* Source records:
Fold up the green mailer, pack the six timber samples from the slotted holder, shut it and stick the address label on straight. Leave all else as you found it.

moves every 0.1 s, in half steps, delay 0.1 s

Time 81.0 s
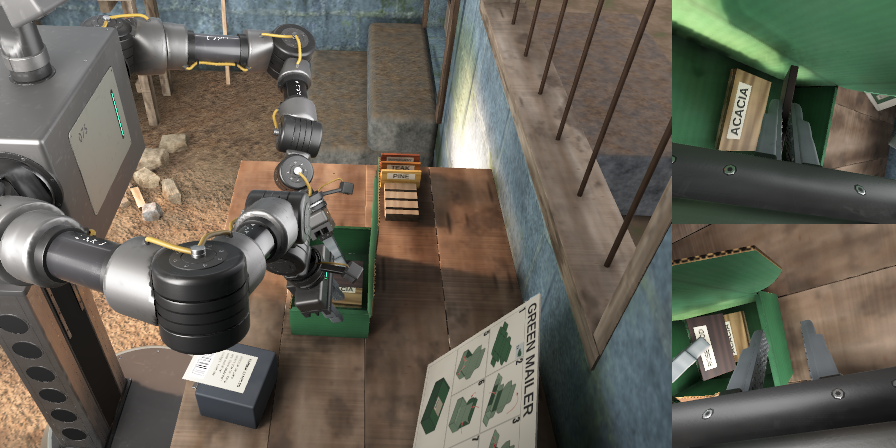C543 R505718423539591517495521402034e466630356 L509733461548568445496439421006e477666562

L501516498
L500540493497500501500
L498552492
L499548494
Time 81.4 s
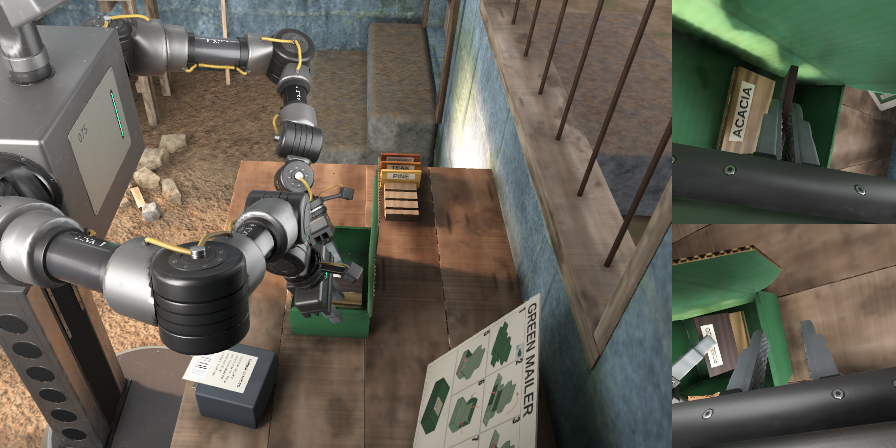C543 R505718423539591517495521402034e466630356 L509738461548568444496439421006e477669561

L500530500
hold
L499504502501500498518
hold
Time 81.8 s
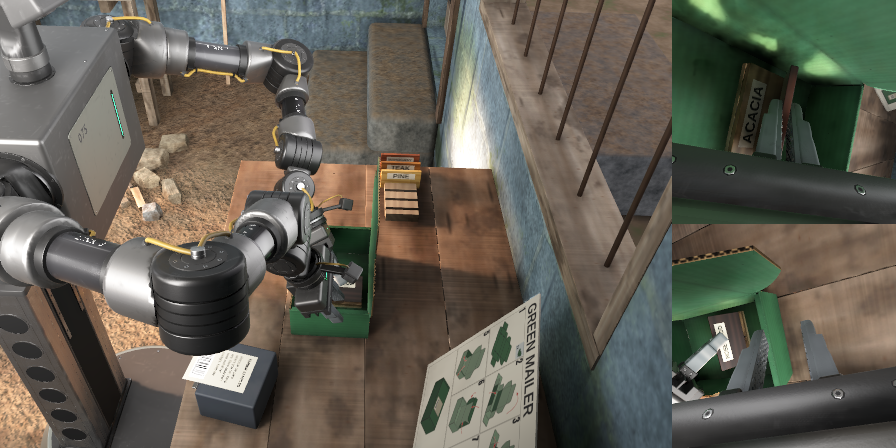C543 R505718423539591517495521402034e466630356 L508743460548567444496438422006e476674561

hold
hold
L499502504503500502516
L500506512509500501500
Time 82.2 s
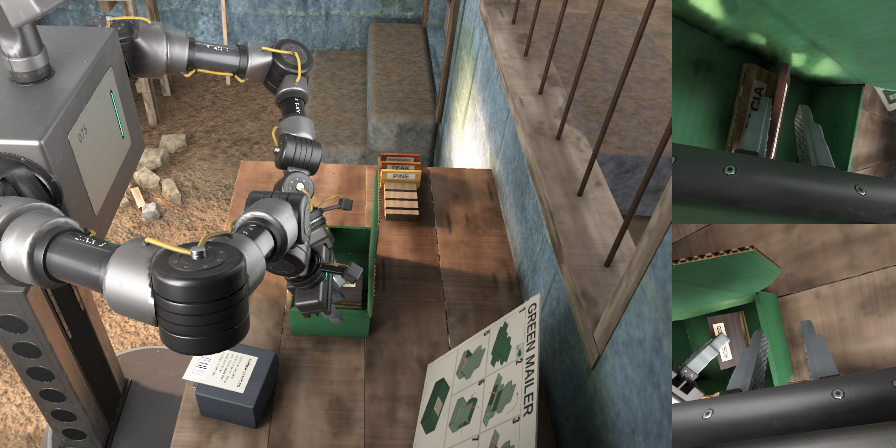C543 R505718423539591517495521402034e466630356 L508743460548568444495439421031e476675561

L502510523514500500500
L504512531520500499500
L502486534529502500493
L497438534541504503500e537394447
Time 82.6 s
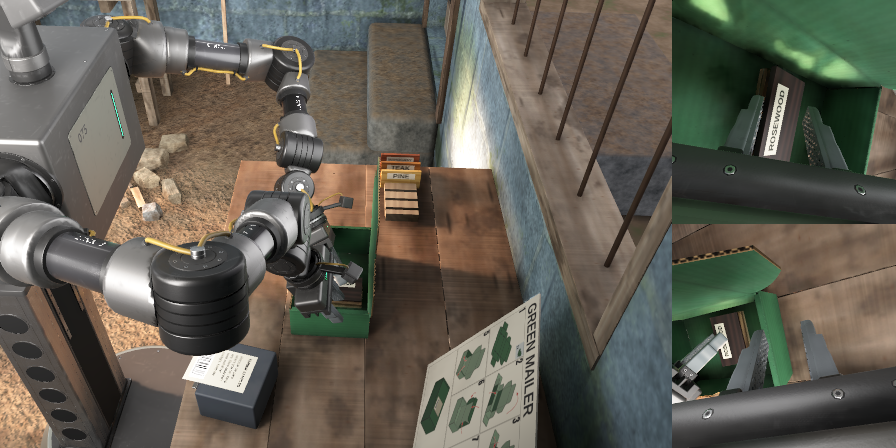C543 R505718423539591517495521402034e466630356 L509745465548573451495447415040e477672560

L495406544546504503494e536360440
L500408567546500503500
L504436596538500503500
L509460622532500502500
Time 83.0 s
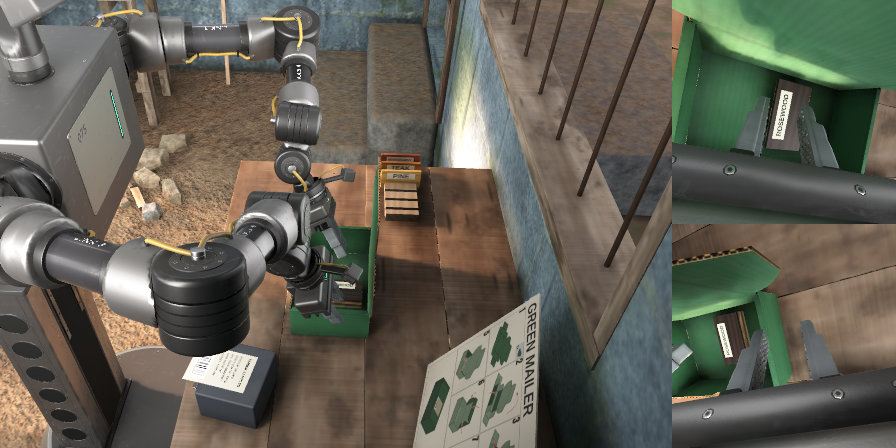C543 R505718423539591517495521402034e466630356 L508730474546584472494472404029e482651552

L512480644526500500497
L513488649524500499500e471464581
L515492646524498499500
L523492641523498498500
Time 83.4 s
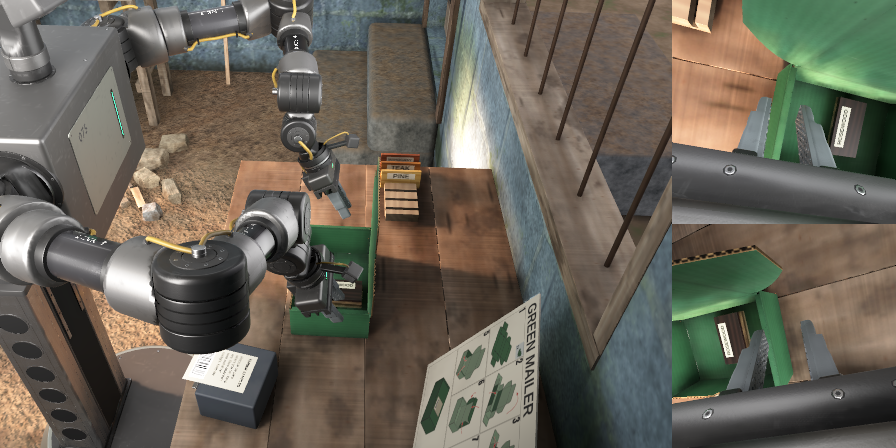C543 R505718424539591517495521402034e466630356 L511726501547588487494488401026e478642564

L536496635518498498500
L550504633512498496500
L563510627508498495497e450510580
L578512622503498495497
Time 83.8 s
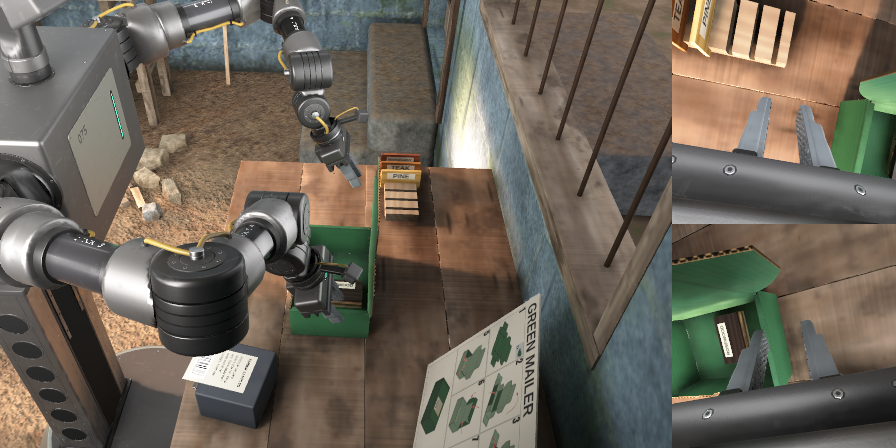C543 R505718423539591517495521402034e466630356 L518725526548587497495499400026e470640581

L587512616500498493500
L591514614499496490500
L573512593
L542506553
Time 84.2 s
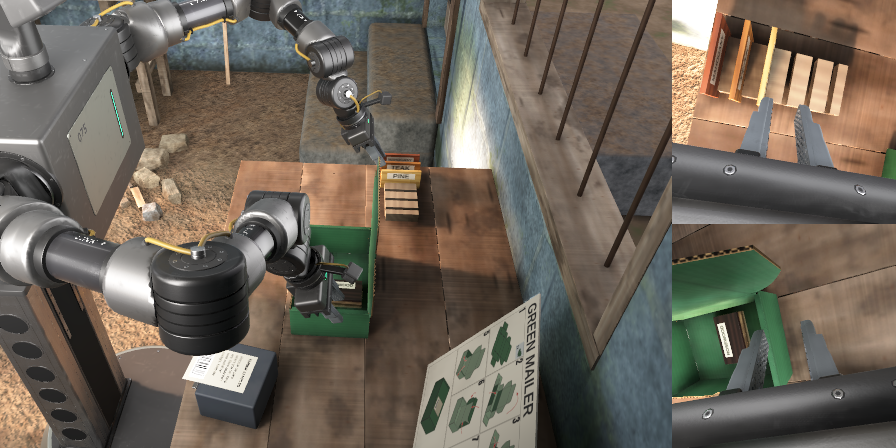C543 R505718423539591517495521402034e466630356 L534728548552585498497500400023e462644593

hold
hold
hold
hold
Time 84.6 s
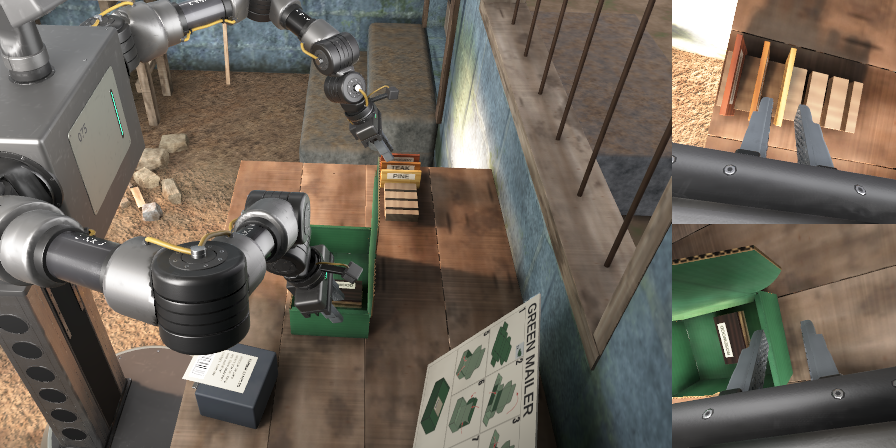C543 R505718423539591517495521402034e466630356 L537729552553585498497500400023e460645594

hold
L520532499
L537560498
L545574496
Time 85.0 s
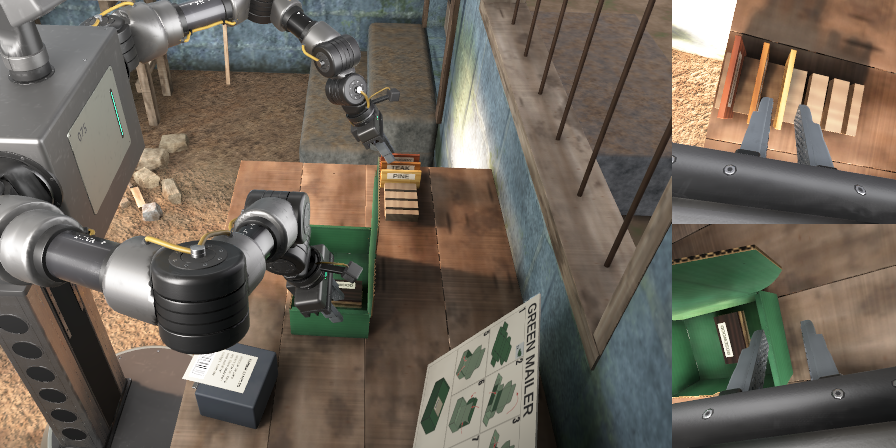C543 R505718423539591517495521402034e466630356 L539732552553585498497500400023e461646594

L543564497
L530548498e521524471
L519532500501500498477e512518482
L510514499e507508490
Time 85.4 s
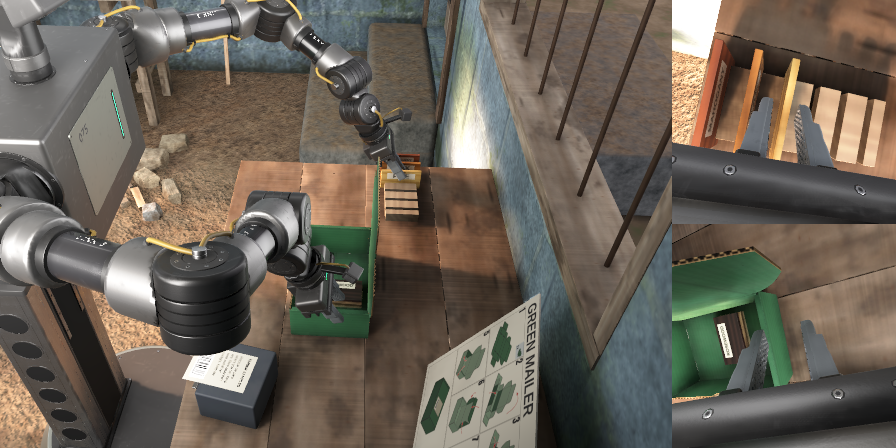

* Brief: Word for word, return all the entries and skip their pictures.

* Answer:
Fold up the green mailer, pack the six timber samples from the slotted holder, shut it and stick the address label on straight. Leave all else as you found it.

moves every 0.1 s, in half steps, delay 0.1 s

Time 81.0 s
C543 R505718423539591517495521402034e466630356 L509733461548568445496439421006e477666562

L501516498
L500540493497500501500
L498552492
L499548494
Time 81.4 s
C543 R505718423539591517495521402034e466630356 L509738461548568444496439421006e477669561

L500530500
hold
L499504502501500498518
hold
Time 81.8 s
C543 R505718423539591517495521402034e466630356 L508743460548567444496438422006e476674561

hold
hold
L499502504503500502516
L500506512509500501500
Time 82.2 s
C543 R505718423539591517495521402034e466630356 L508743460548568444495439421031e476675561

L502510523514500500500
L504512531520500499500
L502486534529502500493
L497438534541504503500e537394447
Time 82.6 s
C543 R505718423539591517495521402034e466630356 L509745465548573451495447415040e477672560

L495406544546504503494e536360440
L500408567546500503500
L504436596538500503500
L509460622532500502500
Time 83.0 s
C543 R505718423539591517495521402034e466630356 L508730474546584472494472404029e482651552

L512480644526500500497
L513488649524500499500e471464581
L515492646524498499500
L523492641523498498500
Time 83.4 s
C543 R505718424539591517495521402034e466630356 L511726501547588487494488401026e478642564

L536496635518498498500
L550504633512498496500
L563510627508498495497e450510580
L578512622503498495497
Time 83.8 s
C543 R505718423539591517495521402034e466630356 L518725526548587497495499400026e470640581

L587512616500498493500
L591514614499496490500
L573512593
L542506553
Time 84.2 s
C543 R505718423539591517495521402034e466630356 L534728548552585498497500400023e462644593

hold
hold
hold
hold
Time 84.6 s
C543 R505718423539591517495521402034e466630356 L537729552553585498497500400023e460645594

hold
L520532499
L537560498
L545574496
Time 85.0 s
C543 R505718423539591517495521402034e466630356 L539732552553585498497500400023e461646594

L543564497
L530548498e521524471
L519532500501500498477e512518482
L510514499e507508490
Time 85.4 s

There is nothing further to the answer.